White Sands, the last place we are to camp, is the location of the first detonation of a nuclear weapon. Conducted by the U.S. Army at 5:29 am on July 16th1945 the detonation was given the code name Trinity. Among the colossal preparations made for this project was the transport in of freshwater, seven hundred gallons at a time from forty miles away into this hot and dry desert. The production of the necessary fissle isotopes accounted for 80 percent of the project’s budget. The Manhattan Project, a research and development project lead by the U.S.A. with support from the United Kingdom and Canada during World War II produced this and other subsequent nuclear weapons. It also resulted in the invention of the nuclear reactor, which has made the production of artificial radioisotopes used in the treatment of some cancers possible. There are various descriptions, from those who were involved in an official capacity, of the feelings that overcame them when witnessing the detonation, and of the quality of light that was emitted from the blast of thermal radiation. General Thomas Farrell, the deputy commander of the Manhattan Project described the light cast on the landscape by the atomic bomb as “a clarity and beauty that cannot be described but must be seen to be imagined. It was that beauty the great poets dream about but describe most poorly and inadequately.” Trinitite, a glassy stone formed when the blast sucked up mineral matter, melted it and propelled it back onto the land, is literally hard evidence of the premiere nuclear detonation as well as a sought after souvenir, collectors item, jeweler’s muse and was used as propaganda against Japanese claims of suffering due to continuing effects of radioactivity after the bombings of Hiroshima and Nagasaki—after-all wearing it as jewelry indicated that the atomic bomb created safe, wearable objects of adornment. White Sands Missile Range remains an active United States Army military testing area.

It is at White Sands National Monument, as the park adjacent to the missile range is called, that I ingest the most foreign particles. There are no bodies of water or piped in water in the gypsum dune fields. There, I don’t get to wet my skin to mimic the sensation of washing. One night there is a violent, unending wind storm. Sand permeates my tent. I’m swathed.
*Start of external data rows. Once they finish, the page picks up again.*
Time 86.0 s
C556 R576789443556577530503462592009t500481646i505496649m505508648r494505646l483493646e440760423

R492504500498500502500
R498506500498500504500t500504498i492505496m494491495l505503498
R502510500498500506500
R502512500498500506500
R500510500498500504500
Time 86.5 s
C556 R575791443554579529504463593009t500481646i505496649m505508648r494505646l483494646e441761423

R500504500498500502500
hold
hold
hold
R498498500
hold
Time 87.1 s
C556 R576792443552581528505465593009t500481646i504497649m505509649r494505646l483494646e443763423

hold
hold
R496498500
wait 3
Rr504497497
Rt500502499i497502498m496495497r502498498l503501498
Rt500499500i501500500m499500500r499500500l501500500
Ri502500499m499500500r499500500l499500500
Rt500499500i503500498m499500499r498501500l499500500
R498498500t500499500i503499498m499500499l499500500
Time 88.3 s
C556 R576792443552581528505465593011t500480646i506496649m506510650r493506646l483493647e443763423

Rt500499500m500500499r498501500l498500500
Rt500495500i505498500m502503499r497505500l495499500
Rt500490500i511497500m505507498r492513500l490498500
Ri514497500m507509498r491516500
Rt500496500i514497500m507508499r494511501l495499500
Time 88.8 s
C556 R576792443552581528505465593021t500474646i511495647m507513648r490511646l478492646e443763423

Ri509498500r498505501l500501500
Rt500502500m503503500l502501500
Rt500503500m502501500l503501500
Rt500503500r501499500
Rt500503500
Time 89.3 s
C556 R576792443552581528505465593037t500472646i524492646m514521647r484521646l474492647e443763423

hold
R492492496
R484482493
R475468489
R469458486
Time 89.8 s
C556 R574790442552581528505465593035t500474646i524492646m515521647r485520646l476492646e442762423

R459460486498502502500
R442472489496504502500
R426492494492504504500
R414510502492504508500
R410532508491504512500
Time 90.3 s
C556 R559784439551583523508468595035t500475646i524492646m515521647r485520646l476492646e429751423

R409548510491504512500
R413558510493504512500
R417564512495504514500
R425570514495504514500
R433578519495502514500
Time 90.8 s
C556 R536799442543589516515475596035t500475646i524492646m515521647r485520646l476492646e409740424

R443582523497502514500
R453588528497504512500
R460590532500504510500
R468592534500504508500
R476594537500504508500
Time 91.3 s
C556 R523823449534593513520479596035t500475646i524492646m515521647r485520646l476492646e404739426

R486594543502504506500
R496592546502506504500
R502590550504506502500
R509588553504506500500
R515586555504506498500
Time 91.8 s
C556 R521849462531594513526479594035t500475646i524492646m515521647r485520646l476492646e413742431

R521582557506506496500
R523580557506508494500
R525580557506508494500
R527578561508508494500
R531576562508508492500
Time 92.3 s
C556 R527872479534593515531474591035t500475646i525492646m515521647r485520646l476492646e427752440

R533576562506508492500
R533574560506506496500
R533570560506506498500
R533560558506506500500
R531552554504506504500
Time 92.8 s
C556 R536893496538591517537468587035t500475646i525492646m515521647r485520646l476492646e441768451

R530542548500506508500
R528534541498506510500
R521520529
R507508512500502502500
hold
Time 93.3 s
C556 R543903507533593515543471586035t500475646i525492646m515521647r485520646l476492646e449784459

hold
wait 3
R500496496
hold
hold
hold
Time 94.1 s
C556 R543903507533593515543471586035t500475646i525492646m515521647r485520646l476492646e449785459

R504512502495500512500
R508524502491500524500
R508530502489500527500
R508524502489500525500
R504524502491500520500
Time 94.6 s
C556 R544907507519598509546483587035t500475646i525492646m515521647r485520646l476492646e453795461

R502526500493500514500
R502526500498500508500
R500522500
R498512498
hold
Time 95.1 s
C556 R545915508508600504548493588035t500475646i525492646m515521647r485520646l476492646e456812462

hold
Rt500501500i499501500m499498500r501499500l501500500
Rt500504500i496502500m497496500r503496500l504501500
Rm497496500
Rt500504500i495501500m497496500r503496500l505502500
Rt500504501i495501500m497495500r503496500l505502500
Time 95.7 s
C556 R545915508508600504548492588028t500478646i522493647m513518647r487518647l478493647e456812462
It’s steeped into my hair, eyes and ears, taken in by my breath, it scratches my tongue and grinds between my teeth. I swallow it.

The sublimity of witnessing the unending dunes touch the sky makes the last, grittiest leg of the journey worth while. In day-time the vista is overtaken by two absolutes—gradations of white adjoin with lucid blue. As night approaches, the sky pageants through every colour in its’ most radiant form. Here, I experience depth while facing skyward into the near black of midnight-blue, just before being enveloped by the void of night showing me that I am miniscule. I try to capture the sky with my memory. I resign myself to sandy meals. I sleep on a bed of gypsum grains for just a few more nights. I go home changed biologically, I think. Unfamiliar dirt, minerals, dust and bacteria in my system. I believe in the benefits of cultivating a diverse ecology inside one’s own body.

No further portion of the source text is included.